From: "gettingalongwouldbenice" <gettingalongwouldbenice@...>
Date: 2004-11-13

I made a Photo Album for Electrostatic Toner Transfer.
Ain't perfect, but was the best I could do in 15 minutes
of experimentation. I'm dragging my feet on ripping the
fuser out of my laser printer. I don't make enough boards to justify
a disembowled laser printer taking up space.

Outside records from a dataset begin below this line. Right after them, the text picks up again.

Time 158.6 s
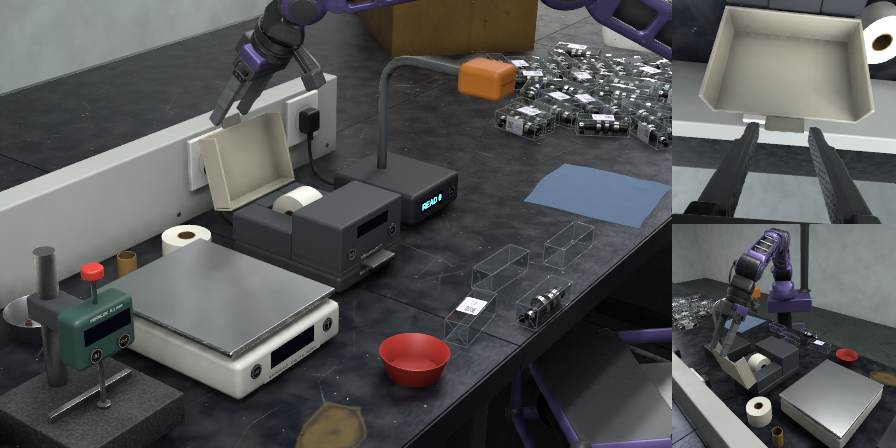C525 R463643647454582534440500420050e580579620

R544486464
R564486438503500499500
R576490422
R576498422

I'd much rather find something
that could dissolve the clay remnants from the Staples Picture
Paper.
mike

--- In Homebrew_PCBs@yahoogroups.com, "James Newton"
<jamesmichaelnewton@y...> wrote:
>
> I don't see how your comment has anything to do with Mikes idea.
>
> Yes, the toner and the paper are charged the same. So what? They
> have been loosing their charge since they came out of the printer
> (static dissapates) and now have little or no charge relative to the
> environment around them as well as no charge relative to each other.
>
> The point is that he has charged the blank PCB now. Some or most of
> the Toner will then jump up to the blank. As long as he flips the
> blank over before the charge dissapates, that toner is going to stay
> on the board.
>
> Now, he takes the blank, with the un-fused toner on it, at sets it
> in a hotplate. At this point, the toner melts onto the blank. There
> is no paper to remove, the toner isn't going to come off and we are
> ready to etch.
>
> I think its brilliant. Any other snide remarks you want to make? or
> are you just repeating what you learned from others as documented at:
> http://www.crankorgan.com/whodabitchnow.htm
>
> James.
>
> --- In Homebrew_PCBs@yahoogroups.com, "crankorgan" <john@k...> wrote:
> >
> > I think you should read this page
> >
> > http://www.physics.uoguelph.ca/summer/scor/articles/scor54.htm
> >
> > Once the toner is on the paper the charge of the paper and the
> toner
> > are the same. While some toner might stick to the board some will
> also
> > stay on the paper. The horse is out of the barn so to speak. The
> > transfer needed to make good circuit boards has to be near perfect.